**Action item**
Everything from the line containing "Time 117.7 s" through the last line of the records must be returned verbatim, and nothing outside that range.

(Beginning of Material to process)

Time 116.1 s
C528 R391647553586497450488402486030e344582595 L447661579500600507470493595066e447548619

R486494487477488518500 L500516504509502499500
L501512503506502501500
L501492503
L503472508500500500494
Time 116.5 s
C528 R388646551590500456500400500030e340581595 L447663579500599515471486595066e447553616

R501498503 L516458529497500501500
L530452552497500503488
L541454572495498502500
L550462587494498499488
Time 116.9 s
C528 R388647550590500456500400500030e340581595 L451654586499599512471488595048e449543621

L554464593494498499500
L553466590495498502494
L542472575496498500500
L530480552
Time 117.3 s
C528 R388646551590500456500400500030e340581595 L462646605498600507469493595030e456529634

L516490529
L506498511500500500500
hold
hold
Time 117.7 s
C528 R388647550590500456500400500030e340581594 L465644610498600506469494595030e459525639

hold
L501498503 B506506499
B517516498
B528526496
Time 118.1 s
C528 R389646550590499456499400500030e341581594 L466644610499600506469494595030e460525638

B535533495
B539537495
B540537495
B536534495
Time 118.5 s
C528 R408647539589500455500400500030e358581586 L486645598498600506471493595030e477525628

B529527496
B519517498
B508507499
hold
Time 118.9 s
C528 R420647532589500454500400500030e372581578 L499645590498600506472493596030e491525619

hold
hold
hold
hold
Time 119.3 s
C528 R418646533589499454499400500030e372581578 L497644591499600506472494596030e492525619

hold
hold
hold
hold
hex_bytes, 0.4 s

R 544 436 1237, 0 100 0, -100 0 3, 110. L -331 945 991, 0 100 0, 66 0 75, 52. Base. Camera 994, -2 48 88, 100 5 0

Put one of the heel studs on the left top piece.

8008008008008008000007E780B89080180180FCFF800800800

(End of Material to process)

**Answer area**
Time 117.7 s
C528 R388647550590500456500400500030e340581594 L465644610498600506469494595030e459525639

hold
L501498503 B506506499
B517516498
B528526496
Time 118.1 s
C528 R389646550590499456499400500030e341581594 L466644610499600506469494595030e460525638

B535533495
B539537495
B540537495
B536534495
Time 118.5 s
C528 R408647539589500455500400500030e358581586 L486645598498600506471493595030e477525628

B529527496
B519517498
B508507499
hold
Time 118.9 s
C528 R420647532589500454500400500030e372581578 L499645590498600506472493596030e491525619

hold
hold
hold
hold
Time 119.3 s
C528 R418646533589499454499400500030e372581578 L497644591499600506472494596030e492525619

hold
hold
hold
hold
hex_bytes, 0.4 s

R 544 436 1237, 0 100 0, -100 0 3, 110. L -331 945 991, 0 100 0, 66 0 75, 52. Base. Camera 994, -2 48 88, 100 5 0

Put one of the heel studs on the left top piece.

8008008008008008000007E780B89080180180FCFF800800800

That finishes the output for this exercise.